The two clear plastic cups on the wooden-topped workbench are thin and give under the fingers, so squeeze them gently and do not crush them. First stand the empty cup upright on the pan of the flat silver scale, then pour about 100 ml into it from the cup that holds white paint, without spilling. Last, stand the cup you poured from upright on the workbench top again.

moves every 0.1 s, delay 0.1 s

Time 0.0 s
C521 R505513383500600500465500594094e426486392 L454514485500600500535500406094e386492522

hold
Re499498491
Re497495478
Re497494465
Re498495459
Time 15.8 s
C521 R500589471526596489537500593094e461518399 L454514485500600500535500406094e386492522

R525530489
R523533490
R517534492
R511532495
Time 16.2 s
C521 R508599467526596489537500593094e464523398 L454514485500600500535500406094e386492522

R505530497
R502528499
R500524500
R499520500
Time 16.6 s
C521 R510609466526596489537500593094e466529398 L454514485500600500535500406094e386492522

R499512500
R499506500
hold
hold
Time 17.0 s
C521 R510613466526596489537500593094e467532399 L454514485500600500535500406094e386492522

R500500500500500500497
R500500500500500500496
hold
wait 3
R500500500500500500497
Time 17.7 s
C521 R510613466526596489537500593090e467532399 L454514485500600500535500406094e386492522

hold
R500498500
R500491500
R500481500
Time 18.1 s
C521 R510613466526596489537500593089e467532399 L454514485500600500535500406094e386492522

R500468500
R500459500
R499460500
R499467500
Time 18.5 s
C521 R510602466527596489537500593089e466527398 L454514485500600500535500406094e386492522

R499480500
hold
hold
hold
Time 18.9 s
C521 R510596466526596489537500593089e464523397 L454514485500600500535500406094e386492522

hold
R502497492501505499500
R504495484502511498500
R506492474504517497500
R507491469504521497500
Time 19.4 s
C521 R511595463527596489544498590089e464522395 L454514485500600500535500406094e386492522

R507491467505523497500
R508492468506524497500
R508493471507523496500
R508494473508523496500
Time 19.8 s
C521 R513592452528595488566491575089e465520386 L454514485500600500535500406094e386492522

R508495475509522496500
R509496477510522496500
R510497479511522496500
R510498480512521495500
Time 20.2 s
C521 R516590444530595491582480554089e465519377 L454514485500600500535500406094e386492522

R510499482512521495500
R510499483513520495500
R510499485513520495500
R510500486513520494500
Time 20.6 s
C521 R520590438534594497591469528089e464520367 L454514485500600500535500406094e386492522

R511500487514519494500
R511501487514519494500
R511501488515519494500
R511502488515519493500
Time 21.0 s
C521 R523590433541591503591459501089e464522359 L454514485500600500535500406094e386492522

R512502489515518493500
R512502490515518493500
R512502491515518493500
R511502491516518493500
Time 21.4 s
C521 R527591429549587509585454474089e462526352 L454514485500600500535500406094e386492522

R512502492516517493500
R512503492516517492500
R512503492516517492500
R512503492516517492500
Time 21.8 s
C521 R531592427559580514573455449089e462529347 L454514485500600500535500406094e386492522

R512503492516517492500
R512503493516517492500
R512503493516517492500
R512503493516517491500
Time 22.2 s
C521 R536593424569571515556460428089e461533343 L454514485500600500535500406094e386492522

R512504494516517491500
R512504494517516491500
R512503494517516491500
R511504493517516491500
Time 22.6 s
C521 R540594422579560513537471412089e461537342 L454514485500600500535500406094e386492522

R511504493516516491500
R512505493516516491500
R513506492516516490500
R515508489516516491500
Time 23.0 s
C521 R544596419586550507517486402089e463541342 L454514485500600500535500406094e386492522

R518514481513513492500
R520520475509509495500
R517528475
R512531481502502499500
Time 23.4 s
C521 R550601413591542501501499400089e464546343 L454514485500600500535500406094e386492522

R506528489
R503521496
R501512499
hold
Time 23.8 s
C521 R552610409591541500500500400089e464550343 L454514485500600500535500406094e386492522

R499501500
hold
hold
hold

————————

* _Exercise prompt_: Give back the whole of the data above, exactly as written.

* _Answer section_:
The two clear plastic cups on the wooden-topped workbench are thin and give under the fingers, so squeeze them gently and do not crush them. First stand the empty cup upright on the pan of the flat silver scale, then pour about 100 ml into it from the cup that holds white paint, without spilling. Last, stand the cup you poured from upright on the workbench top again.

moves every 0.1 s, delay 0.1 s

Time 0.0 s
C521 R505513383500600500465500594094e426486392 L454514485500600500535500406094e386492522

hold
Re499498491
Re497495478
Re497494465
Re498495459
Time 15.8 s
C521 R500589471526596489537500593094e461518399 L454514485500600500535500406094e386492522

R525530489
R523533490
R517534492
R511532495
Time 16.2 s
C521 R508599467526596489537500593094e464523398 L454514485500600500535500406094e386492522

R505530497
R502528499
R500524500
R499520500
Time 16.6 s
C521 R510609466526596489537500593094e466529398 L454514485500600500535500406094e386492522

R499512500
R499506500
hold
hold
Time 17.0 s
C521 R510613466526596489537500593094e467532399 L454514485500600500535500406094e386492522

R500500500500500500497
R500500500500500500496
hold
wait 3
R500500500500500500497
Time 17.7 s
C521 R510613466526596489537500593090e467532399 L454514485500600500535500406094e386492522

hold
R500498500
R500491500
R500481500
Time 18.1 s
C521 R510613466526596489537500593089e467532399 L454514485500600500535500406094e386492522

R500468500
R500459500
R499460500
R499467500
Time 18.5 s
C521 R510602466527596489537500593089e466527398 L454514485500600500535500406094e386492522

R499480500
hold
hold
hold
Time 18.9 s
C521 R510596466526596489537500593089e464523397 L454514485500600500535500406094e386492522

hold
R502497492501505499500
R504495484502511498500
R506492474504517497500
R507491469504521497500
Time 19.4 s
C521 R511595463527596489544498590089e464522395 L454514485500600500535500406094e386492522

R507491467505523497500
R508492468506524497500
R508493471507523496500
R508494473508523496500
Time 19.8 s
C521 R513592452528595488566491575089e465520386 L454514485500600500535500406094e386492522

R508495475509522496500
R509496477510522496500
R510497479511522496500
R510498480512521495500
Time 20.2 s
C521 R516590444530595491582480554089e465519377 L454514485500600500535500406094e386492522

R510499482512521495500
R510499483513520495500
R510499485513520495500
R510500486513520494500
Time 20.6 s
C521 R520590438534594497591469528089e464520367 L454514485500600500535500406094e386492522

R511500487514519494500
R511501487514519494500
R511501488515519494500
R511502488515519493500
Time 21.0 s
C521 R523590433541591503591459501089e464522359 L454514485500600500535500406094e386492522

R512502489515518493500
R512502490515518493500
R512502491515518493500
R511502491516518493500
Time 21.4 s
C521 R527591429549587509585454474089e462526352 L454514485500600500535500406094e386492522

R512502492516517493500
R512503492516517492500
R512503492516517492500
R512503492516517492500
Time 21.8 s
C521 R531592427559580514573455449089e462529347 L454514485500600500535500406094e386492522

R512503492516517492500
R512503493516517492500
R512503493516517492500
R512503493516517491500
Time 22.2 s
C521 R536593424569571515556460428089e461533343 L454514485500600500535500406094e386492522

R512504494516517491500
R512504494517516491500
R512503494517516491500
R511504493517516491500
Time 22.6 s
C521 R540594422579560513537471412089e461537342 L454514485500600500535500406094e386492522

R511504493516516491500
R512505493516516491500
R513506492516516490500
R515508489516516491500
Time 23.0 s
C521 R544596419586550507517486402089e463541342 L454514485500600500535500406094e386492522

R518514481513513492500
R520520475509509495500
R517528475
R512531481502502499500
Time 23.4 s
C521 R550601413591542501501499400089e464546343 L454514485500600500535500406094e386492522

R506528489
R503521496
R501512499
hold
Time 23.8 s
C521 R552610409591541500500500400089e464550343 L454514485500600500535500406094e386492522

R499501500
hold
hold
hold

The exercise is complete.